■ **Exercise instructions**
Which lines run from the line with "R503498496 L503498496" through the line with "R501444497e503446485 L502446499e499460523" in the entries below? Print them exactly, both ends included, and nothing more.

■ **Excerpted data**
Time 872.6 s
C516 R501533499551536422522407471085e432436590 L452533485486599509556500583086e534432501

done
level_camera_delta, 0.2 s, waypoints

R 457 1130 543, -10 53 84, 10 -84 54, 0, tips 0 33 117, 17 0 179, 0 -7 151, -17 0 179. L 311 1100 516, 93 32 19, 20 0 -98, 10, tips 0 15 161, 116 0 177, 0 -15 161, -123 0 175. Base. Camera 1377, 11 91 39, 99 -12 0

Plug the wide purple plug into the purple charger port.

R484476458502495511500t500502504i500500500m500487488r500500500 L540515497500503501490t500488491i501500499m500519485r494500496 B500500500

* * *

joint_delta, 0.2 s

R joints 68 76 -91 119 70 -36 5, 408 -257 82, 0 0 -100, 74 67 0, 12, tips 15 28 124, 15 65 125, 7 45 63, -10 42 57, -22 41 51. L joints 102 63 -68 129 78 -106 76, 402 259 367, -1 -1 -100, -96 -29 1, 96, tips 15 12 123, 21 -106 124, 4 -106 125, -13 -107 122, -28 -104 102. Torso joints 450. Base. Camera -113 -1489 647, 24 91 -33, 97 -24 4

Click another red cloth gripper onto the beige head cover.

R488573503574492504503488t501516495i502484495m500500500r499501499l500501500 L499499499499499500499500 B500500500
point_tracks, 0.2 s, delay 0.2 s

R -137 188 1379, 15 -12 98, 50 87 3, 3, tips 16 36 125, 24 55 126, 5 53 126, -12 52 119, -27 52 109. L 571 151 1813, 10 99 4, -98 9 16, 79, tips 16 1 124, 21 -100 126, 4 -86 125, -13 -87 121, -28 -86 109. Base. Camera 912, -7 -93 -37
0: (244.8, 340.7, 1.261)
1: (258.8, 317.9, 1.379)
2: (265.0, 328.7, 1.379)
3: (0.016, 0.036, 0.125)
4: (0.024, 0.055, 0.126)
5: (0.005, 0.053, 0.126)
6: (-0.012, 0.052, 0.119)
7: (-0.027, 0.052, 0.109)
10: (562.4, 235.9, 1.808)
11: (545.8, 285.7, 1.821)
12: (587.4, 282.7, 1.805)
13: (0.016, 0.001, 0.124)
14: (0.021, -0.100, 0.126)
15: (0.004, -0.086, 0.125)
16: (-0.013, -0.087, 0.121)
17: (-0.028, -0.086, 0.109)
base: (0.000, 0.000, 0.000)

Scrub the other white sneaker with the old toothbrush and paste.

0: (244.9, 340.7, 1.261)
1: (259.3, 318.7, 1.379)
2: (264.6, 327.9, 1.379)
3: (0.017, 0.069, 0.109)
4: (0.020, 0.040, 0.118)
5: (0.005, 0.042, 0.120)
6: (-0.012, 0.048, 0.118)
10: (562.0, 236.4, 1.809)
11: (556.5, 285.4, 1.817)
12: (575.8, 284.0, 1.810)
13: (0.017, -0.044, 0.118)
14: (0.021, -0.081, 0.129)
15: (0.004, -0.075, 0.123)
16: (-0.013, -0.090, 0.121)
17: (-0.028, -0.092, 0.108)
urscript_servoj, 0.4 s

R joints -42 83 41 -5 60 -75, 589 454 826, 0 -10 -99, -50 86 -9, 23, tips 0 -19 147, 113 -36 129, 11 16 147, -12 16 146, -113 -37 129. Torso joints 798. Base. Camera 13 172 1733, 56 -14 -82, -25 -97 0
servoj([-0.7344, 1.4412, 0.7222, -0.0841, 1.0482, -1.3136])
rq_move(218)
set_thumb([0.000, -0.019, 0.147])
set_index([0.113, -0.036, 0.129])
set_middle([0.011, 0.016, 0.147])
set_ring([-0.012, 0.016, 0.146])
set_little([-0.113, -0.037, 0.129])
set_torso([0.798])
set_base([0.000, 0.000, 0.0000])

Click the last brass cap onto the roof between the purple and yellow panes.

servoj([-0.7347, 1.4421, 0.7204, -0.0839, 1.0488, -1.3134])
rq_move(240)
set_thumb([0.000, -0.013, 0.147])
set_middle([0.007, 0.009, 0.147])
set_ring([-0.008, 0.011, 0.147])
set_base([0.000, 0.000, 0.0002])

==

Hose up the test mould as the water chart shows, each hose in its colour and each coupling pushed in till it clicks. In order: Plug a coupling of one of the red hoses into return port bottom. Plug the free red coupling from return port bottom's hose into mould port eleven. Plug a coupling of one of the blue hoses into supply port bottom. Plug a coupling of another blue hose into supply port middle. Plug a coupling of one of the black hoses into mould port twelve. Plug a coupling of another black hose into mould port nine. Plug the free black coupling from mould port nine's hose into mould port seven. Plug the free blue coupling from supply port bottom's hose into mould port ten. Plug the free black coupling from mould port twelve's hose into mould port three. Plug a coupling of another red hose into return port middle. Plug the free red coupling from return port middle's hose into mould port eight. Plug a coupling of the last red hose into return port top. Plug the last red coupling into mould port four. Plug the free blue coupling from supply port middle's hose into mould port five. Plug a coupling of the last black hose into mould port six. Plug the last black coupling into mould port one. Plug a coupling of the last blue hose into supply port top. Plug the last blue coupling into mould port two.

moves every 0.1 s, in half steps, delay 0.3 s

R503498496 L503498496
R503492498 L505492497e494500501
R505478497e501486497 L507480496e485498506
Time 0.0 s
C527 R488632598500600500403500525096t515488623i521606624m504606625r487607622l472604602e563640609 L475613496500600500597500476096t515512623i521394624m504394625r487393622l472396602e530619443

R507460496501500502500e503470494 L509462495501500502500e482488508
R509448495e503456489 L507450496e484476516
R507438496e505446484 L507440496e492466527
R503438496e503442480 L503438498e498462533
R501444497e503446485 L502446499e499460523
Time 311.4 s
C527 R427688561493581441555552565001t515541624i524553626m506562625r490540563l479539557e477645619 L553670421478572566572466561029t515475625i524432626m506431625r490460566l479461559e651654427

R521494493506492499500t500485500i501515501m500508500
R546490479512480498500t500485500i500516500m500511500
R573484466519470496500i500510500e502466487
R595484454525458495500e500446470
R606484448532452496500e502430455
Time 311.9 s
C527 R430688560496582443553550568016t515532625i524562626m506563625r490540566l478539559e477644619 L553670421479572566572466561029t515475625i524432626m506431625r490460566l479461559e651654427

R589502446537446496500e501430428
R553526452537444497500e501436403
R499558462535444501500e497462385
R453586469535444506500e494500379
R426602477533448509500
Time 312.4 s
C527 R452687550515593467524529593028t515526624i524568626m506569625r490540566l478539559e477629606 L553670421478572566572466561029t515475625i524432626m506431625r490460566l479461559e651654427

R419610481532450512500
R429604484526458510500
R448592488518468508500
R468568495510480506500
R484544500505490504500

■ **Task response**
R503498496 L503498496
R503492498 L505492497e494500501
R505478497e501486497 L507480496e485498506
Time 0.0 s
C527 R488632598500600500403500525096t515488623i521606624m504606625r487607622l472604602e563640609 L475613496500600500597500476096t515512623i521394624m504394625r487393622l472396602e530619443

R507460496501500502500e503470494 L509462495501500502500e482488508
R509448495e503456489 L507450496e484476516
R507438496e505446484 L507440496e492466527
R503438496e503442480 L503438498e498462533
R501444497e503446485 L502446499e499460523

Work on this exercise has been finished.